少し前になるが、新聞に興味深いコラムがあった。













先般の北京五輪の日本体操チームの活躍は記憶に新しい。






前回大会の団体金メダルには及ばなかったが、
美しい体操を追い求め、
落下しても諦めず、上位に食い込んだ冨田洋之選手。


彗星のごとく現れ、次世代の体操ニッポンを担うべき内村航平選手。



などなど。





素晴らしいパフォーマンスを発揮してくれた事に、拍手を送りたいものだ。








それ以前、日本体操チームは長い低迷期があり、
そのまた以前は、日本の体操は世界最強を誇った時代があったことを知らない世代も多いだろう。









さかのぼって、1972年ミュンヘン五輪。


日本体操チームは圧倒的な強さで団体総合四連覇を果たし、
個人総合と種目別を含め合計16個!!
のメダルを手にした。

(この16個、驚異!単独大会でとは…)






そんな世界最強を誇った日本チームのミュンヘン選手村の部屋に、
19歳のロシア人の若者がウォッカの瓶を携えてやって来た。



彼こそ後に歴史的に名を残す名選手、
ニコライ・アンドリアノフである。





私と同世代ぐらいの人は記憶にあると思うが、
お笑いのビートたけしさんがデビュー当時、

「アンドリアノフ!」

と叫んで妙な格好をした芸を盛んにやっていたが、
あのアンドリアノフである。



ちなみに、
「コマネチ!」

「メリー・キム!」

「ディチャーチン!」

と言うのもあったが、
全て当時のトップ体操選手である。









さて、脱線したが話を戻す。







当時の事を、「月面宙返り(ムーンサルト)」を開発した塚原光男氏は語る。




「アンドリアノフが何人かの旧ソ連の選手を引き連れてね、
『一緒に飲もう』って言うんだ」と。



氏の話は続く。

「彼らは日本から何かを学ぼうとしていた。
で、我々も酔っ払って説教するわけ。
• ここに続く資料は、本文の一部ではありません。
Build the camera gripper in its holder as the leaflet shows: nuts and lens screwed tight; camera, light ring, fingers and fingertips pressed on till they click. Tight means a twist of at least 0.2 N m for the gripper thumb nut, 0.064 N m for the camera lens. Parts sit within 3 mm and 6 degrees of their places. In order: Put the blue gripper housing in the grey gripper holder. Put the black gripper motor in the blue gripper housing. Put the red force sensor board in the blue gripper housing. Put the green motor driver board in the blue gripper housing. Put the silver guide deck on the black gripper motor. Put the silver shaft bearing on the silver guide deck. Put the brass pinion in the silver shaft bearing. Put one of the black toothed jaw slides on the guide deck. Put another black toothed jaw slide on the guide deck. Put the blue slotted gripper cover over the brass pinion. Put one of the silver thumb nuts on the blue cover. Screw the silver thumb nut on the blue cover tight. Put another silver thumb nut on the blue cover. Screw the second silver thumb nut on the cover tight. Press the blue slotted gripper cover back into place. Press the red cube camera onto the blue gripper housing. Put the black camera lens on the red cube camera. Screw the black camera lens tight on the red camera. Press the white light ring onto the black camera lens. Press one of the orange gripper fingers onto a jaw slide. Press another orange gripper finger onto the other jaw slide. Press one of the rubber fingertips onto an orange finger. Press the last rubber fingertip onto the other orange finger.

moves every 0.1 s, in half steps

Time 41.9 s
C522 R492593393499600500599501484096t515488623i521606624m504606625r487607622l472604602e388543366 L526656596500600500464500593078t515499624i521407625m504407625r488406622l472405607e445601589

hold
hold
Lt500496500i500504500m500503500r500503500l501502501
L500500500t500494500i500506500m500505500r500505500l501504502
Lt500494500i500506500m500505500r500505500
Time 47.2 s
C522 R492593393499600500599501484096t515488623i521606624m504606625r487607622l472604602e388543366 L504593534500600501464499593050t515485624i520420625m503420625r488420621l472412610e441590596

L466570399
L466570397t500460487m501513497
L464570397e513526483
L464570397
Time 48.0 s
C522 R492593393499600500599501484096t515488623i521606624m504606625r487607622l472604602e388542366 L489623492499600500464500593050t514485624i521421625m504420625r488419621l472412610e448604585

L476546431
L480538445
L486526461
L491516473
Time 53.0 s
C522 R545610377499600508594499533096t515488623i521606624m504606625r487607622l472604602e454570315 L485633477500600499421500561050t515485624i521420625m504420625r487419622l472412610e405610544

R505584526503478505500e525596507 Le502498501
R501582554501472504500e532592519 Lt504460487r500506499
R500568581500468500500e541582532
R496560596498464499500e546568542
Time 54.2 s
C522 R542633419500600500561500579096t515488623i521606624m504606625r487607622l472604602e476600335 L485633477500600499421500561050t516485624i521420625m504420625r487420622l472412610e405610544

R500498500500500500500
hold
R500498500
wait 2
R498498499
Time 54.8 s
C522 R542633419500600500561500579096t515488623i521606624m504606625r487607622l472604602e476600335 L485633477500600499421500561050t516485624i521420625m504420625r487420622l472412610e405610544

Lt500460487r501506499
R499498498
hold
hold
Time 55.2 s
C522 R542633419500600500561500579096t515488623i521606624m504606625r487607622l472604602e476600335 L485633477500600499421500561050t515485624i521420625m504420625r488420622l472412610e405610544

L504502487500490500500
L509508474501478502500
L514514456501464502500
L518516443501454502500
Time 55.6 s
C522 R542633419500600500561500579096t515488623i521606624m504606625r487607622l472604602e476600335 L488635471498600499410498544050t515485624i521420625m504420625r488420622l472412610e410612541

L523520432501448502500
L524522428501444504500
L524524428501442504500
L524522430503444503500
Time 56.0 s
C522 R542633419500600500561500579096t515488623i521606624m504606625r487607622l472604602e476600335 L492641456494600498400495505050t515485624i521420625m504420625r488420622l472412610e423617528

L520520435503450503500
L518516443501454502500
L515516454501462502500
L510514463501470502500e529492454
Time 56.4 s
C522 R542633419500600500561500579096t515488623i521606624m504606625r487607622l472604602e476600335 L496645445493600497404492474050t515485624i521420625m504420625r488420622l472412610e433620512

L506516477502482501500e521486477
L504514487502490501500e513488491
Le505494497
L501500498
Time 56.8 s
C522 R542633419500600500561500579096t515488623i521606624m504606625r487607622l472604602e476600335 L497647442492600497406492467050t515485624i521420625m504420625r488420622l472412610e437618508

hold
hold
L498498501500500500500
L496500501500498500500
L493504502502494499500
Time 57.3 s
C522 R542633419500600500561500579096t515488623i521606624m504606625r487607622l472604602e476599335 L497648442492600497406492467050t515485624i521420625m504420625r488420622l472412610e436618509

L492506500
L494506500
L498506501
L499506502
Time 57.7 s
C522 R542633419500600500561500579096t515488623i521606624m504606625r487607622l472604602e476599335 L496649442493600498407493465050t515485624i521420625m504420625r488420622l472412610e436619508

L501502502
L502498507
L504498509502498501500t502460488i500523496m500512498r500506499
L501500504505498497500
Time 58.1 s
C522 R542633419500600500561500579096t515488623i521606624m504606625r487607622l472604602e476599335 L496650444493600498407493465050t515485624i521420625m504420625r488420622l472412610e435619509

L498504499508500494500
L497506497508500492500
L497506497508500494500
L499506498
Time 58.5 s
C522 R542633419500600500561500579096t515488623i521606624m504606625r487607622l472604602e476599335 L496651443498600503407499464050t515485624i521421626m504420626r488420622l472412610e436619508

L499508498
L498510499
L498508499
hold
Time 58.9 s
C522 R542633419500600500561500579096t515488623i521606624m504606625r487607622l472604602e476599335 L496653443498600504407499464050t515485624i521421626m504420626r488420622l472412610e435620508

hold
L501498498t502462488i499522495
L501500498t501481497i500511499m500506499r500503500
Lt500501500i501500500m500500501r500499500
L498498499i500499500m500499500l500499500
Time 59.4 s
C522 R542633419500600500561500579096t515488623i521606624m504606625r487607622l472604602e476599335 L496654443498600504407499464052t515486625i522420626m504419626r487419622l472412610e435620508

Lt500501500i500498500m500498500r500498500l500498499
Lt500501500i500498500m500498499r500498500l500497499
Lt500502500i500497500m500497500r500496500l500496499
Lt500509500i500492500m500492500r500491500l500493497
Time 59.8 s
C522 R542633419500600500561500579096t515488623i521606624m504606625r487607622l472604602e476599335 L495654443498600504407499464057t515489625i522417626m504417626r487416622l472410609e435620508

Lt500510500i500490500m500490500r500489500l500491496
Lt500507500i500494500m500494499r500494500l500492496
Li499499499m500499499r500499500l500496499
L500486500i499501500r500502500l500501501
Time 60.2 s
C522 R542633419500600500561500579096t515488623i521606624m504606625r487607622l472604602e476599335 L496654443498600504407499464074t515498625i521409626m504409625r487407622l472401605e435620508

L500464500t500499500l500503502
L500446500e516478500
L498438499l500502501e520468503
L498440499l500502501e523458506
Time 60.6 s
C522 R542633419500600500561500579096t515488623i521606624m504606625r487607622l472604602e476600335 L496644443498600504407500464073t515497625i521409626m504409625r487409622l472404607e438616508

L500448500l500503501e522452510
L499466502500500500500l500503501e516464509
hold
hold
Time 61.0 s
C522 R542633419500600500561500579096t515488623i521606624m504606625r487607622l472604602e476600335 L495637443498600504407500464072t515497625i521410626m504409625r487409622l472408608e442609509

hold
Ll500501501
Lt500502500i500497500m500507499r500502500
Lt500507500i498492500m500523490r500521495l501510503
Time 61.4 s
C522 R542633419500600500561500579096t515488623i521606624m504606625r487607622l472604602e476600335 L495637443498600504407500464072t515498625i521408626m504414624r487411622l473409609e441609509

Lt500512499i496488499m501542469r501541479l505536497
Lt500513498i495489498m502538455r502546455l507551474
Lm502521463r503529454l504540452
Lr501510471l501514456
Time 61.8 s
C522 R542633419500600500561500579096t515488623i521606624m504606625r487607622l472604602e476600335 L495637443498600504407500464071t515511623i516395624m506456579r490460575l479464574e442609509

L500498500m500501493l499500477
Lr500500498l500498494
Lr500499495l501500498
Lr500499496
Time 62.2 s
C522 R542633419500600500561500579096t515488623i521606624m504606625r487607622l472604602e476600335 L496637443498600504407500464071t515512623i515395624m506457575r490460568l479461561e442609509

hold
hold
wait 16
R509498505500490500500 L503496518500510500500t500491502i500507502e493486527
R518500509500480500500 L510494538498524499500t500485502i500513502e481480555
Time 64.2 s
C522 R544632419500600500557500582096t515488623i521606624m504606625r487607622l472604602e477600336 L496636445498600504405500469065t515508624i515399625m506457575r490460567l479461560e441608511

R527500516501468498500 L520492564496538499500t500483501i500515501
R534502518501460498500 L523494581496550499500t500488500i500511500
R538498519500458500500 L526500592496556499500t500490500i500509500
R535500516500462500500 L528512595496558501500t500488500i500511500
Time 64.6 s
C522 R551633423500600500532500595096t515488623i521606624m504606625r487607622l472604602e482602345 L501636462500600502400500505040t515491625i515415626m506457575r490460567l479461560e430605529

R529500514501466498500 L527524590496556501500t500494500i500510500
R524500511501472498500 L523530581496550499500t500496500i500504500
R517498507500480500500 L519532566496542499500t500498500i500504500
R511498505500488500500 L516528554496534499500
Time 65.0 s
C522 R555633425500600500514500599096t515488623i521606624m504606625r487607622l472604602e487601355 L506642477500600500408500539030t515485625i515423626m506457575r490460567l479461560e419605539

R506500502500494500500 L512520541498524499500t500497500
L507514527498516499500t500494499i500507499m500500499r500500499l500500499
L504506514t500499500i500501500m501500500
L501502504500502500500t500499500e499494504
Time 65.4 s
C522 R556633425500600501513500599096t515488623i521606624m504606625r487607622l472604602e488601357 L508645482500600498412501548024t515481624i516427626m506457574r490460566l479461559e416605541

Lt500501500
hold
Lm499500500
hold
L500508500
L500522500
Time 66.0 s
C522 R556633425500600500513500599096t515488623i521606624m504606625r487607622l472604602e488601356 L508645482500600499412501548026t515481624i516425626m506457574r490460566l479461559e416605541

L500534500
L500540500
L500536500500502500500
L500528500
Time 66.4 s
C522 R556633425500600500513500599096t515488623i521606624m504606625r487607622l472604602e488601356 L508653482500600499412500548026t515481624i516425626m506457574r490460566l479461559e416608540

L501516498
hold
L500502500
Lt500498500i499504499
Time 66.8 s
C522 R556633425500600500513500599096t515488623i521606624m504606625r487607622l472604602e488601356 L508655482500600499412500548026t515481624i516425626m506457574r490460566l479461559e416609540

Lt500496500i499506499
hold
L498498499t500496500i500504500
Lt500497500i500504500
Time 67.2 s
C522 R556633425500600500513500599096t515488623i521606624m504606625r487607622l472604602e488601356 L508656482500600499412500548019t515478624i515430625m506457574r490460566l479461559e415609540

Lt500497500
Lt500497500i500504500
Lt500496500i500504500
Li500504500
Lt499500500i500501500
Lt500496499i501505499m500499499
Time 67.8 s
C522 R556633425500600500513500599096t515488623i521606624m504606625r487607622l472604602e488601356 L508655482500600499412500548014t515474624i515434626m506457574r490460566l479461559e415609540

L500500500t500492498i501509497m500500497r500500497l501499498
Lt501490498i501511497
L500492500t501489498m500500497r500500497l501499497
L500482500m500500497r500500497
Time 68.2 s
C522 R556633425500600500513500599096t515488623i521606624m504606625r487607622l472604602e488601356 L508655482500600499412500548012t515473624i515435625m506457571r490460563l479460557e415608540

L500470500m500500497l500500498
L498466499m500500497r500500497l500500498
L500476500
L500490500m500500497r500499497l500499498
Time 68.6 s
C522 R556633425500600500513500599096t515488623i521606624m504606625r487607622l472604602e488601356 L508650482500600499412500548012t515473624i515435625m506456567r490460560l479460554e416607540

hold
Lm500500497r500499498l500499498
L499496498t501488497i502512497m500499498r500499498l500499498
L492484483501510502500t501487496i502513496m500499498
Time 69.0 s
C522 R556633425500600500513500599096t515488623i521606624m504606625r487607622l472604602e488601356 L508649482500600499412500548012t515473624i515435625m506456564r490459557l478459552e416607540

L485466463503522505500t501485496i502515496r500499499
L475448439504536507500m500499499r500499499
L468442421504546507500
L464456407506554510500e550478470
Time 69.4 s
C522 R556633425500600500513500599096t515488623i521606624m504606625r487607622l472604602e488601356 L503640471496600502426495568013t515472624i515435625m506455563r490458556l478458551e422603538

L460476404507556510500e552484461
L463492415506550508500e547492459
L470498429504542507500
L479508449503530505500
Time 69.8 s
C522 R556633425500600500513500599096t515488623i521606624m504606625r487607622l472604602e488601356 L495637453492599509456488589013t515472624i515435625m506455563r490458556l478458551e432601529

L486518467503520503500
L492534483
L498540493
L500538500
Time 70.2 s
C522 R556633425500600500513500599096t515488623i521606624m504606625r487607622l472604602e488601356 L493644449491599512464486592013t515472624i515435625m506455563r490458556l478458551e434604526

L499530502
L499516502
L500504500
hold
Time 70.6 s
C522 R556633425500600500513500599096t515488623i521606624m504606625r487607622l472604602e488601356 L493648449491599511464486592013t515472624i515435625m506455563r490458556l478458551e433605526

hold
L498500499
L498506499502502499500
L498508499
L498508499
『あんなんじゃダメだ』なんて(笑)」



身振り手振りに片言の英単語、
体操の公用語だったドイツ語を挟んで意思疎通。


そこで伝えたのが、

「技術だけでなく、巧くなりたければ器具を大切にしろ」

「日本では練習の前後に頭を下げて挨拶をする。
礼儀であり、他者への感謝を示すためでもある」



世界一奪還に執念を燃やすかつての王国・旧ソ連の選手にとって、
それはたかが酒の席の話ではなく、
日本選手の言葉は正に「金言」であった。






ミュンヘンから二年後の74年世界選手権で、塚原氏たちの目が丸くなる。




以前の彼らはウォーミングアップも何でも、いつもバラバラ。


それが…







お辞儀の習慣が無い国の男たちが整列し、
一斉に礼をして練習を開始したのであった。












実は体操の競技規則には、
「演技前後に主審に礼をしなければならない」
とあり、
「規律のない態度は減点の対象とする」
と定めている。


しかし、国際大会において現実に減点されるケースは、まず無い。


だから、多くの選手が軽く右手を挙げるだけで済ませてしまう。




それでも、現在のロシアやウクライナなどの旧ソ連勢は、
今でも大半の選手が律儀に敬意を表して礼をする。






「うれしいですね、そういうの。」
と、アテネ金メダリストの冨田洋之選手は語る。



頂点を極めた男にとっても、
自国の文化の広がりは、メダルの数よりも誇らしい。









北京五輪での内村選手の立ち振る舞いに気付いた人はいただろうか。





演技に入る前、審判に向かって二度礼をする。



そして開始を促す緑色の旗が上がった時点で頭を下げ、
右手を挙げてまたペコリ。



本人いわく、
「誰かのマネをしたと思うんですが、いつ始めたのかな…」
と言うことらしい。












礼を尽くしたから、
態度を整えたがら、




だから勝てる…とは限らない。





また、礼儀正しくして、
10年で金メダルが穫れるか、20年懸かるかも分からない。





この辺は何とも、科学的にも説明のしようも無いが…








ただ、内村選手のように、いつの間にか当たり前に身に付いていた、
となると、邪心は無く、ただそうしている。






「態度」は「習慣」になって、
初めて「心」の「構え」が出来るようになるのかも知れない。





「構え」とは「備えなり」と、武道の世界では云われる。







先般のWBCでも感じたが、
長きに渡ってメジャーリーグが全て正しい、と云われ、
事実日本はアメリカに歯が立たず、苦杯をなめて来た。






それだけで必ず結果が出るものではないだろうが、
やはり「態度」をつくることは、
時間は懸かろうが、物事を成し遂げようとする「心」に繋がるのではないか。









少なくとも、私にはそう思えるのである。